What are the key components to include in a 3-year income statement?

The key components of a 3-year income statement include revenue, cost of goods sold (COGS), and operating expenses.

Additionally, you should include other income, interest expenses, and taxes to get a comprehensive view of your financial performance.

Finally, ensure to calculate the net income for each year to understand your profitability over the period.

How do you project revenue for the next three years?

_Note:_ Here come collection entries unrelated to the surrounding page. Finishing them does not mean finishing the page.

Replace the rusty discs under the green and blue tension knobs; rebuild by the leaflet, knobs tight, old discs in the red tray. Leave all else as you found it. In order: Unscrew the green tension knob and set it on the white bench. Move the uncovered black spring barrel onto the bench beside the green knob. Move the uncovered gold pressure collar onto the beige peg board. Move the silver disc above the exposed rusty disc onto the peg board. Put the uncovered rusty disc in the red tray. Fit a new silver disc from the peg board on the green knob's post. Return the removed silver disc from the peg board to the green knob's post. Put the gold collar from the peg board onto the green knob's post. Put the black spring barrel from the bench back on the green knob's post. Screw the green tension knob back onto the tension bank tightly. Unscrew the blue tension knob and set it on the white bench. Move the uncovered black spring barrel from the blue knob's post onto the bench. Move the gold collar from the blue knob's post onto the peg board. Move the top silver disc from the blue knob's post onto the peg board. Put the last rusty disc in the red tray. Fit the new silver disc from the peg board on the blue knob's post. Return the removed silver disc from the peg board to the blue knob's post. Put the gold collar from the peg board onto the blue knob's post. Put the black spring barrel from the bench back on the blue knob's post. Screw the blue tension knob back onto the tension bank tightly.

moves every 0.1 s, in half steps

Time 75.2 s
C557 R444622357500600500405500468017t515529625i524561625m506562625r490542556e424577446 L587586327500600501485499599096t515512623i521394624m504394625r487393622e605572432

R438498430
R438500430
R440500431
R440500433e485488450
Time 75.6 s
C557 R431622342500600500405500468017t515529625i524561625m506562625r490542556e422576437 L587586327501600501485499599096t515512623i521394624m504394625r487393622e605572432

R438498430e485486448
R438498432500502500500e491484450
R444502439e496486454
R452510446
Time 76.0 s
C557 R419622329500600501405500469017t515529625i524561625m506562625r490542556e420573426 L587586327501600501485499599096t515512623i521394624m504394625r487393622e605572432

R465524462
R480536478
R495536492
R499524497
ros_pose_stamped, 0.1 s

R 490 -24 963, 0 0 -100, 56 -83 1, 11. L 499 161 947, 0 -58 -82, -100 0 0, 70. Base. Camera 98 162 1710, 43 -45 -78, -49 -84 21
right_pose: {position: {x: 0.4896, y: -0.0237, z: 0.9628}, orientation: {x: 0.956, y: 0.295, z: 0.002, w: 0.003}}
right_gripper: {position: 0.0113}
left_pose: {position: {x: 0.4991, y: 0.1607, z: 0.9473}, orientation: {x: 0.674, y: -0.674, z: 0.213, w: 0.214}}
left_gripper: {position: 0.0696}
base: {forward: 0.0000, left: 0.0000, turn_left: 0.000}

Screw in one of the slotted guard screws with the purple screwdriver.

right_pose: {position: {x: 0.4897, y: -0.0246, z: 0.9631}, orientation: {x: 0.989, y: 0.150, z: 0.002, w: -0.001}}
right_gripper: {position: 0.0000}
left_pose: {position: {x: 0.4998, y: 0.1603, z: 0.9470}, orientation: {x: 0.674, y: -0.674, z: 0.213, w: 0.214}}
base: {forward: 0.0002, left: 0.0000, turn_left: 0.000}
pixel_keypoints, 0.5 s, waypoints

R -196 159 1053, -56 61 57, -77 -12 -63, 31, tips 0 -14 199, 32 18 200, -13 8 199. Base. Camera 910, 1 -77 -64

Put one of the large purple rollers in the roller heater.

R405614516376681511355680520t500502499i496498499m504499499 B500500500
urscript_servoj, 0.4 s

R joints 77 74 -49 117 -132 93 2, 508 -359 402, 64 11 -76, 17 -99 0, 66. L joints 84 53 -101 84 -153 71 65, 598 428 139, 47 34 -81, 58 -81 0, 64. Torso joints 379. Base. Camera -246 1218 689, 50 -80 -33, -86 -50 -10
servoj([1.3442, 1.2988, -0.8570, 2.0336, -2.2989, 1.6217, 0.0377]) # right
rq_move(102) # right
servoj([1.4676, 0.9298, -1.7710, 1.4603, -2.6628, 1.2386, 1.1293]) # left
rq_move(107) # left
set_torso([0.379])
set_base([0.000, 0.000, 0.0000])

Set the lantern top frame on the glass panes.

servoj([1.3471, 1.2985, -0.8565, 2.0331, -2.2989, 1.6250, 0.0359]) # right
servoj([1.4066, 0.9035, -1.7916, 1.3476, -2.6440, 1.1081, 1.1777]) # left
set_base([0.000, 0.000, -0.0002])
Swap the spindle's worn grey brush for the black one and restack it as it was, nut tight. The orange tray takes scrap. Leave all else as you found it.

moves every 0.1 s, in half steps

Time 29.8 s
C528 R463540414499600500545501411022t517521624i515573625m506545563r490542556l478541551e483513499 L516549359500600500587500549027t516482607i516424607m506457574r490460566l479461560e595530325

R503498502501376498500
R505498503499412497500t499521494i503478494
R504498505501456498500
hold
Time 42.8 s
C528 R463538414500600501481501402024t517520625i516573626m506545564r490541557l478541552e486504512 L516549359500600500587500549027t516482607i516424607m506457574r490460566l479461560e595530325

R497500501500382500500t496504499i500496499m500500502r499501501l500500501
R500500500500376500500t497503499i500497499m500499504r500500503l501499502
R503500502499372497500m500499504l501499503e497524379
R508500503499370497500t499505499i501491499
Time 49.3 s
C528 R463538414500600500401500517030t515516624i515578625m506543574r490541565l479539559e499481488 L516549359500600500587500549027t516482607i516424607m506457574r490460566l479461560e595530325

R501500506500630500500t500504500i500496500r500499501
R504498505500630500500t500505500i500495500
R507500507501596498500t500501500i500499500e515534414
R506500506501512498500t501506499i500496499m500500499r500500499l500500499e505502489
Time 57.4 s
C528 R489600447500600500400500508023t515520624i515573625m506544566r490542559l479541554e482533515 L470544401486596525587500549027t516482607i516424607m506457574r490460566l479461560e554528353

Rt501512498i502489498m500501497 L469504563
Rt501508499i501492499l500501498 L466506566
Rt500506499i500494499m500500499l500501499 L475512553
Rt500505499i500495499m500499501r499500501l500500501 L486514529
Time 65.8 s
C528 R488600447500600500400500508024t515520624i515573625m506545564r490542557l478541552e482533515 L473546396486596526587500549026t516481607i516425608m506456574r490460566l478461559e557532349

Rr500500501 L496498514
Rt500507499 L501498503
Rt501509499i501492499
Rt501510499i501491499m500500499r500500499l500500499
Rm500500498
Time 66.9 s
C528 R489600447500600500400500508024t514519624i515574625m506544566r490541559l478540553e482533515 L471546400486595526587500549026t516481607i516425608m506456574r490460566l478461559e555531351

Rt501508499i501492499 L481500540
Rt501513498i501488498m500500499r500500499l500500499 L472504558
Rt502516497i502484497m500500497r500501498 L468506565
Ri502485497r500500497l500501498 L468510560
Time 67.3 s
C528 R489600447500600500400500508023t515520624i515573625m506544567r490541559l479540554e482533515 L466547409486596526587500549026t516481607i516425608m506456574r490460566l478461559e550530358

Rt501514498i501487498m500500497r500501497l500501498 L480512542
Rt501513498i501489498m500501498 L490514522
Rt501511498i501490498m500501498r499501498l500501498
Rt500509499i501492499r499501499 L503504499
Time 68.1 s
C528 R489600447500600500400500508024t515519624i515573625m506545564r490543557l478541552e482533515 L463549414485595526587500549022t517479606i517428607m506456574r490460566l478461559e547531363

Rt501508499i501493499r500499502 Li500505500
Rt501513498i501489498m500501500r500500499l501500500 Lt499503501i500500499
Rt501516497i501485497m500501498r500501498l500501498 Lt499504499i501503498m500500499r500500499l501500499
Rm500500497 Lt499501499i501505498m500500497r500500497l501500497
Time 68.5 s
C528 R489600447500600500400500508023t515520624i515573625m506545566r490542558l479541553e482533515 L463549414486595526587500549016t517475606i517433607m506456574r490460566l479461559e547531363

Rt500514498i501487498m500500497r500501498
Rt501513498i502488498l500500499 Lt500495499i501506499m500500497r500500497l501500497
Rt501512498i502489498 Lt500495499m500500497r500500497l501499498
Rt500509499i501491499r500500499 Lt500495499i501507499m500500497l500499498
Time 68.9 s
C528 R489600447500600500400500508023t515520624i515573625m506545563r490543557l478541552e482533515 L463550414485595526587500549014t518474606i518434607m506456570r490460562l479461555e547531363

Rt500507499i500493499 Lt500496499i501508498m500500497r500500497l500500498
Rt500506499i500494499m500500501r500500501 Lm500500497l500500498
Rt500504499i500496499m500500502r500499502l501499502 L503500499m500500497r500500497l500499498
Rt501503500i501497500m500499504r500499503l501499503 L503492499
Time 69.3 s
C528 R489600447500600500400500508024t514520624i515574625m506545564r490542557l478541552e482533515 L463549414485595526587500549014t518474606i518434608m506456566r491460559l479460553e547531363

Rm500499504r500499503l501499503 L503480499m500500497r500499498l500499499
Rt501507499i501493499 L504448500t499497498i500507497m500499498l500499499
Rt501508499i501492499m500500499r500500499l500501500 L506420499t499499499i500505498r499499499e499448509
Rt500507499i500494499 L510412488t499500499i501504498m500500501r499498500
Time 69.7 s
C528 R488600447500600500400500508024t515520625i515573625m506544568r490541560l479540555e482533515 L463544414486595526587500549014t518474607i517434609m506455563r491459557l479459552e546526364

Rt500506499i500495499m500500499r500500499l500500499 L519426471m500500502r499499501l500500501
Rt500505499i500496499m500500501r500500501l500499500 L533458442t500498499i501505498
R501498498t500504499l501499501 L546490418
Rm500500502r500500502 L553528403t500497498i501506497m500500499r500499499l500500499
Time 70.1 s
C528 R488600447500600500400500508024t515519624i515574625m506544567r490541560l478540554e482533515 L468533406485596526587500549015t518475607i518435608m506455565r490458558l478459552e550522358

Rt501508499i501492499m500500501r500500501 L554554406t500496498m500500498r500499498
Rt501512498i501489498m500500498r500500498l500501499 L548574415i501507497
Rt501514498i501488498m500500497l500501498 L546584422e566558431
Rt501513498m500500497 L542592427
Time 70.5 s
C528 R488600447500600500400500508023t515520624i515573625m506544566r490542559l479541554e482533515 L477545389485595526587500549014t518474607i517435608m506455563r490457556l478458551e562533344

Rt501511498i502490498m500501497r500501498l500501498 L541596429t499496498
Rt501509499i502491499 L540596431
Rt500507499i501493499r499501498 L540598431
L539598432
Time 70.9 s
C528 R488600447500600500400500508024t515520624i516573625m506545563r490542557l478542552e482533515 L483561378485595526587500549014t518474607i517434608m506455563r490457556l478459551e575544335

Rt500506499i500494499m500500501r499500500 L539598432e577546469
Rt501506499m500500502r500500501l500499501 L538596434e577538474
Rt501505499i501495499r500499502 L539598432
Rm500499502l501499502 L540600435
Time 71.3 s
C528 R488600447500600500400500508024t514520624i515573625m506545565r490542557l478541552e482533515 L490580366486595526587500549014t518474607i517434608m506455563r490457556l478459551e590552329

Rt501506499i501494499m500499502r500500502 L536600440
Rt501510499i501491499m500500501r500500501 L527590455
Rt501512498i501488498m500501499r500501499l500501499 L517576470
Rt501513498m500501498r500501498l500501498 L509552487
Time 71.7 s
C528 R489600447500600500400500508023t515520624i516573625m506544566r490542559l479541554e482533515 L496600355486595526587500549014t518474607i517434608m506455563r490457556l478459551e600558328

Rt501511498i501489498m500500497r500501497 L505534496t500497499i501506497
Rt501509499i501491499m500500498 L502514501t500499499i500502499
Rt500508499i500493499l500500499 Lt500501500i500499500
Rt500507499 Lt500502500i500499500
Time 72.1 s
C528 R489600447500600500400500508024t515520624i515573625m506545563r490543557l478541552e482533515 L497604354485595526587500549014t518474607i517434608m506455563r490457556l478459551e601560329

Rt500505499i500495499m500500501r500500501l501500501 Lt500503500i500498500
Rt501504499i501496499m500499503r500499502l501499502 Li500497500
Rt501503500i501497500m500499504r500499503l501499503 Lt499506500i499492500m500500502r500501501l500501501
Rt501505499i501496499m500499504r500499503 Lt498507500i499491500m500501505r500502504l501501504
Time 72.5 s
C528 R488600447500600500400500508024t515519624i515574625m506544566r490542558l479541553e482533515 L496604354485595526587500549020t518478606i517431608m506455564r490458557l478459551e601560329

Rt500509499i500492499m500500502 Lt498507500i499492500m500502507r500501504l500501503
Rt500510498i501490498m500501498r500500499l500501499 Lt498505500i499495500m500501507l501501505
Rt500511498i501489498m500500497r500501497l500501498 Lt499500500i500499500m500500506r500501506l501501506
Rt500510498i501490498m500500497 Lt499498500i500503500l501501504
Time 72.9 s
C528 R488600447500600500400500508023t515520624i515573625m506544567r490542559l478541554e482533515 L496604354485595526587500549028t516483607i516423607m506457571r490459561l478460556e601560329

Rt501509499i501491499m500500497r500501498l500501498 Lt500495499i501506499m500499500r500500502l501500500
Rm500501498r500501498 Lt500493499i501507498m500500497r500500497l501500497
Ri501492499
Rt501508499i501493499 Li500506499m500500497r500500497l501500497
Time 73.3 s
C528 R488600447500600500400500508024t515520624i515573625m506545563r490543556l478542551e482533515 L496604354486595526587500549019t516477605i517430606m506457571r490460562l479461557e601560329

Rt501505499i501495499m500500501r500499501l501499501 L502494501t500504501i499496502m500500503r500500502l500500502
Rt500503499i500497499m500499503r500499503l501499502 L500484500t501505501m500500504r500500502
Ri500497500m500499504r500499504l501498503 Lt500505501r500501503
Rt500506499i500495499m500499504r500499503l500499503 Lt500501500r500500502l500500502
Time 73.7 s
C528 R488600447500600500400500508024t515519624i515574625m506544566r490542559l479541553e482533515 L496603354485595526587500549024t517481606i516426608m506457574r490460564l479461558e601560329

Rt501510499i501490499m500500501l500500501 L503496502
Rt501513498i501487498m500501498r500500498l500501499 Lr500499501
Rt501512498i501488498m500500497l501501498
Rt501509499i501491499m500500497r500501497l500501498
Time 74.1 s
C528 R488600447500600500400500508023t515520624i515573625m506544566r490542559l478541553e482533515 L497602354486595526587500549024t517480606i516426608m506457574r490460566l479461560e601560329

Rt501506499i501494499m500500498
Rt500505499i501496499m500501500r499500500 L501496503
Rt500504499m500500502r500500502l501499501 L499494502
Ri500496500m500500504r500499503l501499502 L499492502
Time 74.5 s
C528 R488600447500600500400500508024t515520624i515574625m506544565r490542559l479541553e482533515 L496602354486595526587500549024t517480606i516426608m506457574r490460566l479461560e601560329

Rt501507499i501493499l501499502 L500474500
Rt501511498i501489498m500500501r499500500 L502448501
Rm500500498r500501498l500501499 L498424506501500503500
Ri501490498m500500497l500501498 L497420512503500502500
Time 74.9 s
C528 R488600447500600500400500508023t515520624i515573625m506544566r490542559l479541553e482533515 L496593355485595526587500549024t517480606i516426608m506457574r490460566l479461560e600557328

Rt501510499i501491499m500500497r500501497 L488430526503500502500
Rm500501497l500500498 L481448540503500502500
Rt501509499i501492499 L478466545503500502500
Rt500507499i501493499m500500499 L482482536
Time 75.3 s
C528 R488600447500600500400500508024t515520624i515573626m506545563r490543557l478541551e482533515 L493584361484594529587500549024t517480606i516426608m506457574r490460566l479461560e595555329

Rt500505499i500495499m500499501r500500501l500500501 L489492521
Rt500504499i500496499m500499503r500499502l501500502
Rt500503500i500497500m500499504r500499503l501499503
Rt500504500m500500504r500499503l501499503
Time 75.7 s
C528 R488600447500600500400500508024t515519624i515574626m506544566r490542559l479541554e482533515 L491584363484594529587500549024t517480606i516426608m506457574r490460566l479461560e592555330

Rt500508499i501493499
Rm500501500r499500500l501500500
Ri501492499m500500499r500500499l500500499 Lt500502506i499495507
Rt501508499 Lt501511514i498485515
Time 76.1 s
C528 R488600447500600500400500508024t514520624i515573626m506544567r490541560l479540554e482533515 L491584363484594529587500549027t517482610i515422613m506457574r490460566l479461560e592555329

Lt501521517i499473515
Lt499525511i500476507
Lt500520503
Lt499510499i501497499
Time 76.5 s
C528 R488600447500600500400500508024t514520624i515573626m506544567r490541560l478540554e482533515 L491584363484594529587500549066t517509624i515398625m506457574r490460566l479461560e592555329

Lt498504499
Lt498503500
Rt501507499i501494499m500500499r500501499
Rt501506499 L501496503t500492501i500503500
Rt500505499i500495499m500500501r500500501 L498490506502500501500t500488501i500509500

To project revenue, start by analyzing historical sales data and identifying trends and growth rates.

Consider market conditions, industry benchmarks, and any planned business expansions or new product launches.

Typically, businesses aim for a revenue growth rate of 5% to 10% annually, but this can vary based on your specific circumstances.

What is a reasonable percentage for operating expenses relative to revenue?

Operating expenses typically range from 20% to 30% of revenue for most businesses.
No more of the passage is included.